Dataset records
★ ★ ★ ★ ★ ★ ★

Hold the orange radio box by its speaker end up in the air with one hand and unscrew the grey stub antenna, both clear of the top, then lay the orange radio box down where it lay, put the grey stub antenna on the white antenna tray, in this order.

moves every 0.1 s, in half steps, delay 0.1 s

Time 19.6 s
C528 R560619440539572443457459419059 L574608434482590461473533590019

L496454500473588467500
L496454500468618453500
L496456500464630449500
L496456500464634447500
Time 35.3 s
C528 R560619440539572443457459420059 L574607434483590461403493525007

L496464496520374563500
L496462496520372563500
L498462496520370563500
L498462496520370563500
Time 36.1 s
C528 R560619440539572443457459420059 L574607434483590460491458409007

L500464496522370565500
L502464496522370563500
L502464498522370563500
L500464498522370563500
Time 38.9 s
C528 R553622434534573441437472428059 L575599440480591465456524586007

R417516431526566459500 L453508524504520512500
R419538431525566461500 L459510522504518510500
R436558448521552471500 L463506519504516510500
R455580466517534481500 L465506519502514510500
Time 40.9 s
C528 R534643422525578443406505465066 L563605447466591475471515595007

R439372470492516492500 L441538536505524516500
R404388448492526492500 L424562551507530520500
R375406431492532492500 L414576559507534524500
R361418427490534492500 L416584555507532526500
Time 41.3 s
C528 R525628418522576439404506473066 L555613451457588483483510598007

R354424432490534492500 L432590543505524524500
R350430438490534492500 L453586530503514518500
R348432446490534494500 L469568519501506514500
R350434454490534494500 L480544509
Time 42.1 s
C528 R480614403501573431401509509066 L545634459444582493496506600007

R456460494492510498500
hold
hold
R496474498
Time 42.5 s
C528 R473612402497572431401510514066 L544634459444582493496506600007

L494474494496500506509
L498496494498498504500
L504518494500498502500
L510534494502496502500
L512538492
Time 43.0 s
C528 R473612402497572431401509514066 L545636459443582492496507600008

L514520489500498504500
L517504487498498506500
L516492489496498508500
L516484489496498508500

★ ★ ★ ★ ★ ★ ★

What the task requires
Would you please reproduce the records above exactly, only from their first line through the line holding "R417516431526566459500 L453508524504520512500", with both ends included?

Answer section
Hold the orange radio box by its speaker end up in the air with one hand and unscrew the grey stub antenna, both clear of the top, then lay the orange radio box down where it lay, put the grey stub antenna on the white antenna tray, in this order.

moves every 0.1 s, in half steps, delay 0.1 s

Time 19.6 s
C528 R560619440539572443457459419059 L574608434482590461473533590019

L496454500473588467500
L496454500468618453500
L496456500464630449500
L496456500464634447500
Time 35.3 s
C528 R560619440539572443457459420059 L574607434483590461403493525007

L496464496520374563500
L496462496520372563500
L498462496520370563500
L498462496520370563500
Time 36.1 s
C528 R560619440539572443457459420059 L574607434483590460491458409007

L500464496522370565500
L502464496522370563500
L502464498522370563500
L500464498522370563500
Time 38.9 s
C528 R553622434534573441437472428059 L575599440480591465456524586007

R417516431526566459500 L453508524504520512500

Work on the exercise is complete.